The UX of Office 2010 (first look)

I couldn’t help myself.  I downloaded and installed the Office 2010 technical preview.  It’s definetely not baked all the way through, but it clearly shows the direction Microsoft is going.

The big news is that Outlook now has a ribbon.  Additionally, they have made some significant changes to the Outlook UI.  There are two very welcome features that I noticed.  First is that there is automatic threading of messages now.

threadedMessage

I didn’t realize I needed this until I used it.  Now it’s much easier to keep an entire thread together.  I used to have to search to find the related messages.  I am very happy using this feature.
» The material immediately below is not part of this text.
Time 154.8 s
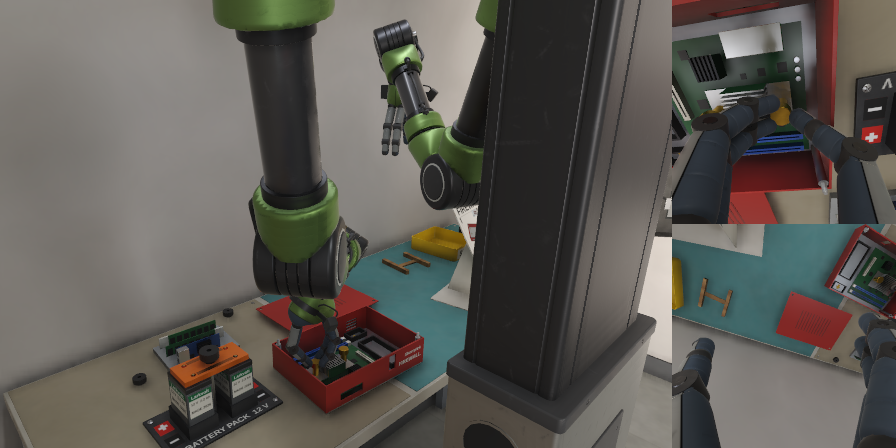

The second feature I just love is something kind of silly.  Often I paste into an email and get annoyed because I don’t want to keep the formatting.  So, in the past, I clicked Paste – Paste Special – Text Only.  Now, as you can from the image below, you can click under the paste button and click Keep Text Only.  It saves me exactly one click.  However, I really love this feature.  It’s the little things that make you hate or love a product.  This is a delightful little thing.

pasteText

The rest of the office suite (Excel, PowerPoint, Word) all behave about the same.  I haven’t really run them through the ringer yet.  I had some trouble using PowerPoint with an older version of SharePoint.  Apparently, there is tighter integration, but our version of SharePoint is pretty old at this point.  I have been moving my documents to a share to try and wean myself off SharePoint completely.  What I really want is a Microsoft version of Google Spreadsheets.  I want multiple people to be able to edit at the same time online.  I have no idea, NO IDEA, why Microsoft doesn’t make SharePoint available as a direct competitor to Google Docs.  Use the same pricing structure.

So overall, Office suite seems to load quickly and have some nice features.  The coloring is very washed out, but maybe they will address that.

8 Replies to “The UX of Office 2010 (first look)”

  1. “It saves me exactly one click” is kind of misleading. You save about 400px of mouse-moving, too; with the second target being much closer to the first, thats quite a difference.

    Not really that important in this case, but in general I think we too often don’t talk about mousemovement. When I argue “this saves 1 click” it doesn’t sound as worth as when I could say “this saves three interactions”, where three interaction consist of one click and two mousemoves that require more then a few pixels of movement.

    How would you call that?

    “interaction” isn’t a good name of a unit, as it natually consists of multiple actions.

    Also “action” doesn’t seem to work well, as most probably consider moving the mouse somewhere, then clicking, as one action.

  2. Good points Joern. Hmm. In the spirit of “Don’t Make Me Think”, the user has to think:
    1. I want to paste text, where do I click? (think-move-click)
    2. Now I want to click special because that is where the text-only option is, where is that? (think-move-click)
    3. Now where is that text-only version? (think-move-click)

    As opposed to:
    1. I want to paste text, where do I click? (think-move-click)
    2. Now where is that text-only version? (think-move-click)

    And since the second #2 is so close, you have to think alot less. It’s absolutely more optimal and the click is not strong enough to describe it.

    It’s less thinking, less moving, less clicking. Less TMC?

  3. How about “tick”? That is close to “click” (and close enought “action”/”interaction”), has a notion as a (time) unit, just one syllable.

    In the above example, you could say, instead of “one click less”, “three ticks less”, just 6 instead of 9. Or, considering that the movement from the one icon to the next is so short, just 5 ticks.

    If you are arguing about an interaction that happens hundreds of time per day, thats quite a difference.

    1. Sounds like click though, people would misread. Similar to Thicks and Clinks. I often call these things splinters. Imagine using the application is like running your hand over the screen. A slow/bad interaction is like a splinter. Splinters are inherently small, but their pain and discomfort far outweighs their size.

      A friend of mine describes them as small electric shocks. You get used to them, but they are still not pleasant.